Note de l’éditeur. « Dans un futur proche, dans un monde en plein chaos, où le capitalisme sauvage et les dérèglements climatiques ont bouleversé l’ordre des choses, une jeune femme part seule rejoindre la rébellion. Pour cela elle va devoir faire un long voyage dans une nature hostile, un voyage qui l’amènera au bout d’elle-même. Entre Into the wild et Sur la route, Tom Tirabosco nous propose un voyage initiatique en forme de fable, et s’interroge sur notre avenir et sur l’évolution de notre planète».

 

Plusieurs œuvres arrivent spontanément en tête en lisant Femme sauvage. Les premières pages évoquent l’atmosphère du film de Richard Fleischer, Soleil vert (1973), la couleur en moins. Il se trouve justement que la seule date qui apparaît dans la bande dessinée de Tom Tirabosco est 2022, et que le film se déroule à New York, quand l’ouvrage prend pour premier cadre une ville des États-Unis. Le recueil de la « femme sauvage », narratrice qui reste complètement anonyme, rappelle irrésistiblement l’un des épisodes de Tintin au Tibet (1960), quand le héros est sauvé par le yéti qui apparaît (aussi) sous la forme d’une ombre en pleine tempête de neige. Et enfin, on a des références explicites à Walden ou la vie dans les bois, de Henry David Thoreau (1854), dont des extraits sont donnés dans le présent ouvrage. S’ajoute à tout cela un trait noir, au fusain, qui, tout en restant très élégant, vient alourdir encore le climat du récit.

En lisant cette introduction, on se lit qu’on tient là un ouvrage très pessimiste.
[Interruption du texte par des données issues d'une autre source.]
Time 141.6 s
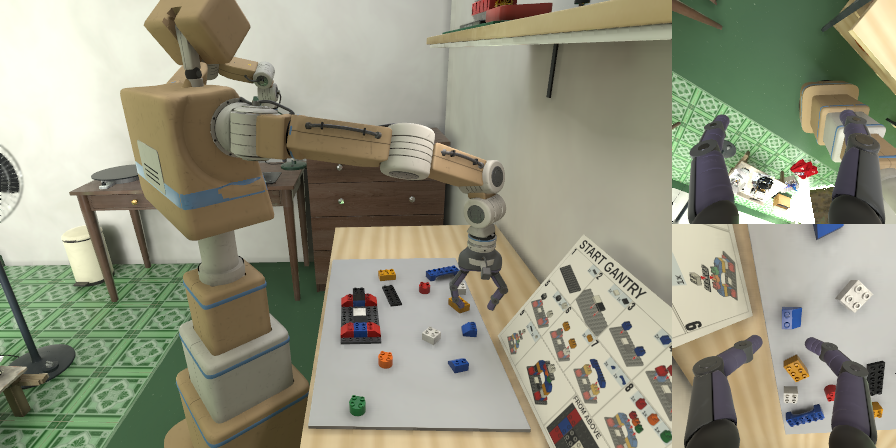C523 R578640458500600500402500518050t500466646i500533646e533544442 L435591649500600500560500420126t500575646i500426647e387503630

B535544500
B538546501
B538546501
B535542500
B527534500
On est d’ailleurs au moment où le dérèglement climatique produit ses effets les plus spectaculaires, notamment sous la forme d’un éclatement complet de ce qui permet de faire société. Et effectivement, il n’y a pas grand chose qui vienne sauver l’espèce humaine, tout entière obnubilée par sa propre destruction et celle de la Terre par la même occasion. On est d’ailleurs très clairement averti par la quatrième de couverture, quand l’auteur fait tenir ses propos à la narratrice : « j’ai toujours pensé que les humaines étaient une espèce toxique. Des super prédateurs. Les humains, à part tout bousiller et rendre ce monde plus laid, je ne sais pas à quoi ils servent…». On en est donc réduit à la suivre dans son périple solitaire, à travers champs et bois, tiraillée à la fois par son passé (l’homme qu’elle a perdu) et un avenir on ne peut plus hypothétique : les Rebels, qui se trouvent au Nord. Chaque jour, chaque nuit, est une étape franchie dans sa survie, dans un univers hostile, avec des moyens matériels réduits au strict essentiel : un sac, un couteau, une boussole… Le seul luxe est le livre de Thoreau, auquel son compagnon a eu le temps de l’initier.

Vu comme cela, la « nature » (si on veut continuer à qualifier de cette façon ce qui n’est pas humain, et reconnaître une séparation nette entre nature et humanité) et l’homme sont bien deux choses différentes, qu’on ne peut concilier. Pourtant, c’est de ce milieu hostile que viendra le salut et l’avenir.

Femme sauvage est assurément l’album le plus intéressant de ce début d’année, de par la trame du récit mais aussi par la façon dont Tom Tirabosco l’a traité, tant du point du scénario que de celui du graphisme. On peut le lire comme un espoir pour l’espèce humaine confrontée au cataclysme qui s’annonce, loin des illusions technologiques sur lesquels certains se fondent encore pour en faire une solution à toute épreuve. Or, l’auteur la situe, cette solution, dans les ZAD. Il se trouve justement que d’autres auteurs ont envisagé ces zones comme autant de portes ouvertes sur des formes de sociétés nouvelles, pas si utopiques que celaOn se reportera notamment à la bande dessinée de Thomas Azuélos (ill.) et Simon Rochepeau (sc.), La ZAD. C’est plus grand que nous, éditée en février dernier chez… Futoropolis (y aurait-il un hasard ?). Et on verra alors que l’affirmation préliminaire de la narratrice, que l’on peut lire en quatrième de couverture, se trouve fortement nuancée par l’évolution du récit.